Ds. Vreugdenhil: ‘Diaconaat is voor mij een centraal begrip, ook in de prediking. Je hebt een bepaalde diaconale gevoeligheid ontwikkeld. Een grondtoon in mijn preken is dat de gaven van God ook een opgave zijn, in de zin dat God daarover mag beschikken. Belangrijke woorden zijn beschikbaarheid en afhankelijkheid. Dat is de dienst van God. Romeinen 12 noemt het: je lichaam stellen tot een God welbehaaglijk offer. Als christen stel je je tijd, geld en gaven ter beschikking van je hemelse Vader; ik ben rentmeester, maar Hij beschikt over alles wat ik heb. Als Hij het op mijn hart legt om iemand te helpen, dan behoor ik dat doen. Dat kan ons storen; eigen belangetjes en plannetjes moeten wijken. Paulus zegt: wij zijn kinderen van God die door de Geest van God geleid worden.’
Ds. Vrijhof: ‘Ik heb de gewoonte om aan het eind van de zondagmiddagdienst te zeggen: ‘De diensten van vandaag zijn voorbij, maar de dienst in de samenleving gaat beginnen.’ Dat is wat we op maandag gaan doen, met de zegen die we op zondag meekrijgen. De grondhouding is dat de christelijke gemeente dienstbaar wil zijn aan het Koninkrijk van God. Van die opdracht moet je je telkens weer bewust worden. Dat is ook de zin van de prediking.’
Ds. Vreugdenhil: ‘Het is de redelijke, logische godsdienst van Romeinen 12. Als de Heere God Zijn eigen Zoon geeft, dan kan ik mijn beschikbaarheid toch geen offer noemen?’
Ds. Vrijhof: ‘Dat krijgt in de prediking een plaats, maar diakenen moeten wijzen op concrete mogelijkheden. Waar kunnen we wat doen met de gave die we ontvingen? In mijn gemeente is de kerkenraad geen verzorgende kerkenraad meer, zoals vroeger wel het geval was, maar toerustend. Heel ons kringenwerk is gebaseerd op de gedachte dat elk gemeentelid gaven heeft gekregen. In onze gemeente met ongeveer achthonderd leden hebben we 35 kringen: buurtkringen en interessekringen. Een kring voor doeners, voor kunstliefhebbers, voor ondernemers. Elke kring heeft onderlinge zorgplicht, voor het geestelijke en maatschappelijke leven. Het accent verschuift daardoor gedeeltelijk van de zondag naar de week, maar we moeten ook niet in de zondag blijven hangen, het geloof wil in het dagelijks leven vorm en inhoud krijgen.’

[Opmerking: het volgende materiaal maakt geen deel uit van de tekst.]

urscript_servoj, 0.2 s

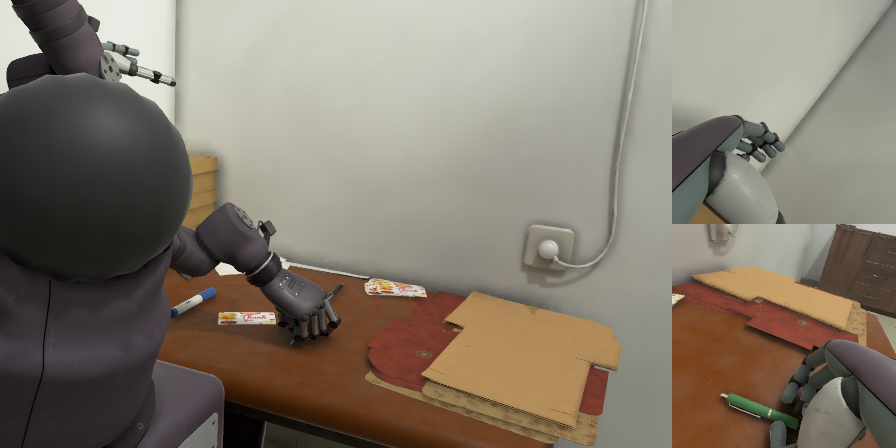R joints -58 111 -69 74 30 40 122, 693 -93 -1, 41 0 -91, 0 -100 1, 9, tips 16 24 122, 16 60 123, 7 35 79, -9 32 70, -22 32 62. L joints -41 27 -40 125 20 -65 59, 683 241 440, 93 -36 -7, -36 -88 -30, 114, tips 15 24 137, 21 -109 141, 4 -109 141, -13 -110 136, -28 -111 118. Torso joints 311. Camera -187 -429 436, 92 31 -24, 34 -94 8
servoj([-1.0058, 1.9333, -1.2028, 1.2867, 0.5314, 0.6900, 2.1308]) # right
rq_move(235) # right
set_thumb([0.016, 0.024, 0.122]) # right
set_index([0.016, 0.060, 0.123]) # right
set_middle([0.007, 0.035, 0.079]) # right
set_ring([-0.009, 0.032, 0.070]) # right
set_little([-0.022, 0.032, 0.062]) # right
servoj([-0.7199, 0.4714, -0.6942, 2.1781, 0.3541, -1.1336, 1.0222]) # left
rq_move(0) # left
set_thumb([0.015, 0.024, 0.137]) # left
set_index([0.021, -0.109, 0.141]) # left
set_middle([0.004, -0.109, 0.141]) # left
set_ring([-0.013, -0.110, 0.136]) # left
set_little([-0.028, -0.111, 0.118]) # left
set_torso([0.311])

Wordt de preek niet oppervlakkig als het niet meer gaat om geloof en verzoening maar om de daad en de naaste?
Ds. Vrijhof: ‘Bekering, het gegeven dat je in je leven moet veranderen, blijft een wezenlijk punt. Maar ze vraagt ook om uitwerking. Ik heb niet het gevoel dat meer aandacht voor de christelijke daad de prediking oppervlakkig maakt. Ik vind het juist veel spannender worden. Het concrete leven komt in beeld, en daarmee ook concrete zonden. Als we ons in het diaconaat meer gingen bezighouden met zorg voor Gods schepping – wat ik graag zou willen –, dan kom je aan onze levensstijl, bij de vraag of ik het leven leef zoals God dat wil. Concrete zwakheden en zonden komen dan naar voren. Is dat oppervlakkig? Aandacht voor het praktisch christendom maakt het leven niet horizontaal, maar verdiept juist de verticale verhouding.’
Ds. Vreugdenhil: ‘Is er geen levende relatie met Hem, dan is al ons doen zinloos. De relatie met de Heere en het leven naar Zijn wil staan voorop. Ik noem dat geen bekering, maar liever het zoeken en leven naar Gods wil, dat klinkt persoonlijker. Van broeders en zusters in Chili hebben we geleerd om tienden te geven: we hebben 100 procent gekregen, ontvangen 90 procent in bruikleen en geven er 10 terug. Het maakt dat we de Heere betrekken bij elke beslissing die met financiën te maken heeft. Heb ik nieuwe auto nodig, moet ik die nieuwe aankoop doen? Het kan pijnlijk zijn als je dingen die je graag wilt moet inleveren. Je krijgt er wel veel voor terug: vreugde en vrede. De Heere God zegent gehoorzaamheid.’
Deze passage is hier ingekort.